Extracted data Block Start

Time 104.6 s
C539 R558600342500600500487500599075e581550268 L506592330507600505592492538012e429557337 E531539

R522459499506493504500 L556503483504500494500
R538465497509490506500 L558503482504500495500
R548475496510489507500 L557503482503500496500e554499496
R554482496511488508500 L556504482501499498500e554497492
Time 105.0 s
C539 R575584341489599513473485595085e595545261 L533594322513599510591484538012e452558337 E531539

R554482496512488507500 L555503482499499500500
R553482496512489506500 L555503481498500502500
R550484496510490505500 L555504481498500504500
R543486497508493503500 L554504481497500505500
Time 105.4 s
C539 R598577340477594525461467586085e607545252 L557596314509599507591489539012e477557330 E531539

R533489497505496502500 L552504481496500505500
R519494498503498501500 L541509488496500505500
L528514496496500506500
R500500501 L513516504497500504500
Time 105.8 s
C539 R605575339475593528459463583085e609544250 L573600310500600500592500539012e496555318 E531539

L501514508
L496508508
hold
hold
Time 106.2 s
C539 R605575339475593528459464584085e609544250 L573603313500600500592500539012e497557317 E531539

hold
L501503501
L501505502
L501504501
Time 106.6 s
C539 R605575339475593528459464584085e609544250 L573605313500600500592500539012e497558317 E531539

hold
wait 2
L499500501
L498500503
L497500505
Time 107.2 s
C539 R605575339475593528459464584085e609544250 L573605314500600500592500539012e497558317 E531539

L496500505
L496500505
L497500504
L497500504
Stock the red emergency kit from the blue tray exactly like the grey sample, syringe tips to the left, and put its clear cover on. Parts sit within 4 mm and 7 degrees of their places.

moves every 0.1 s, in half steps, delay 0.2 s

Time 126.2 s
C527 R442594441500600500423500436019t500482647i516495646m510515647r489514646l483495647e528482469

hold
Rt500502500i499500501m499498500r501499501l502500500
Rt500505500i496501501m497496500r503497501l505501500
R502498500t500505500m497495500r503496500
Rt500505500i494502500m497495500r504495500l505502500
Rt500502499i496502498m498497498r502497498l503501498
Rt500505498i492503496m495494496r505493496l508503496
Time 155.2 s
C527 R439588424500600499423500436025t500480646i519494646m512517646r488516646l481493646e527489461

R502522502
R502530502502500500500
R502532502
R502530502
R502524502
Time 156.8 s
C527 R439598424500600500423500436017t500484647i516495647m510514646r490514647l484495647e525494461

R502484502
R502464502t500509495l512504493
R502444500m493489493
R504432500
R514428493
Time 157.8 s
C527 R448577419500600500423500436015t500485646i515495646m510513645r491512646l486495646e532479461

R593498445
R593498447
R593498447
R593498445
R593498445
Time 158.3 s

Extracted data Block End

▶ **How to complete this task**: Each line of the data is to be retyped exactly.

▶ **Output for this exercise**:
Time 104.6 s
C539 R558600342500600500487500599075e581550268 L506592330507600505592492538012e429557337 E531539

R522459499506493504500 L556503483504500494500
R538465497509490506500 L558503482504500495500
R548475496510489507500 L557503482503500496500e554499496
R554482496511488508500 L556504482501499498500e554497492
Time 105.0 s
C539 R575584341489599513473485595085e595545261 L533594322513599510591484538012e452558337 E531539

R554482496512488507500 L555503482499499500500
R553482496512489506500 L555503481498500502500
R550484496510490505500 L555504481498500504500
R543486497508493503500 L554504481497500505500
Time 105.4 s
C539 R598577340477594525461467586085e607545252 L557596314509599507591489539012e477557330 E531539

R533489497505496502500 L552504481496500505500
R519494498503498501500 L541509488496500505500
L528514496496500506500
R500500501 L513516504497500504500
Time 105.8 s
C539 R605575339475593528459463583085e609544250 L573600310500600500592500539012e496555318 E531539

L501514508
L496508508
hold
hold
Time 106.2 s
C539 R605575339475593528459464584085e609544250 L573603313500600500592500539012e497557317 E531539

hold
L501503501
L501505502
L501504501
Time 106.6 s
C539 R605575339475593528459464584085e609544250 L573605313500600500592500539012e497558317 E531539

hold
wait 2
L499500501
L498500503
L497500505
Time 107.2 s
C539 R605575339475593528459464584085e609544250 L573605314500600500592500539012e497558317 E531539

L496500505
L496500505
L497500504
L497500504
Stock the red emergency kit from the blue tray exactly like the grey sample, syringe tips to the left, and put its clear cover on. Parts sit within 4 mm and 7 degrees of their places.

moves every 0.1 s, in half steps, delay 0.2 s

Time 126.2 s
C527 R442594441500600500423500436019t500482647i516495646m510515647r489514646l483495647e528482469

hold
Rt500502500i499500501m499498500r501499501l502500500
Rt500505500i496501501m497496500r503497501l505501500
R502498500t500505500m497495500r503496500
Rt500505500i494502500m497495500r504495500l505502500
Rt500502499i496502498m498497498r502497498l503501498
Rt500505498i492503496m495494496r505493496l508503496
Time 155.2 s
C527 R439588424500600499423500436025t500480646i519494646m512517646r488516646l481493646e527489461

R502522502
R502530502502500500500
R502532502
R502530502
R502524502
Time 156.8 s
C527 R439598424500600500423500436017t500484647i516495647m510514646r490514647l484495647e525494461

R502484502
R502464502t500509495l512504493
R502444500m493489493
R504432500
R514428493
Time 157.8 s
C527 R448577419500600500423500436015t500485646i515495646m510513645r491512646l486495646e532479461

R593498445
R593498447
R593498447
R593498445
R593498445
Time 158.3 s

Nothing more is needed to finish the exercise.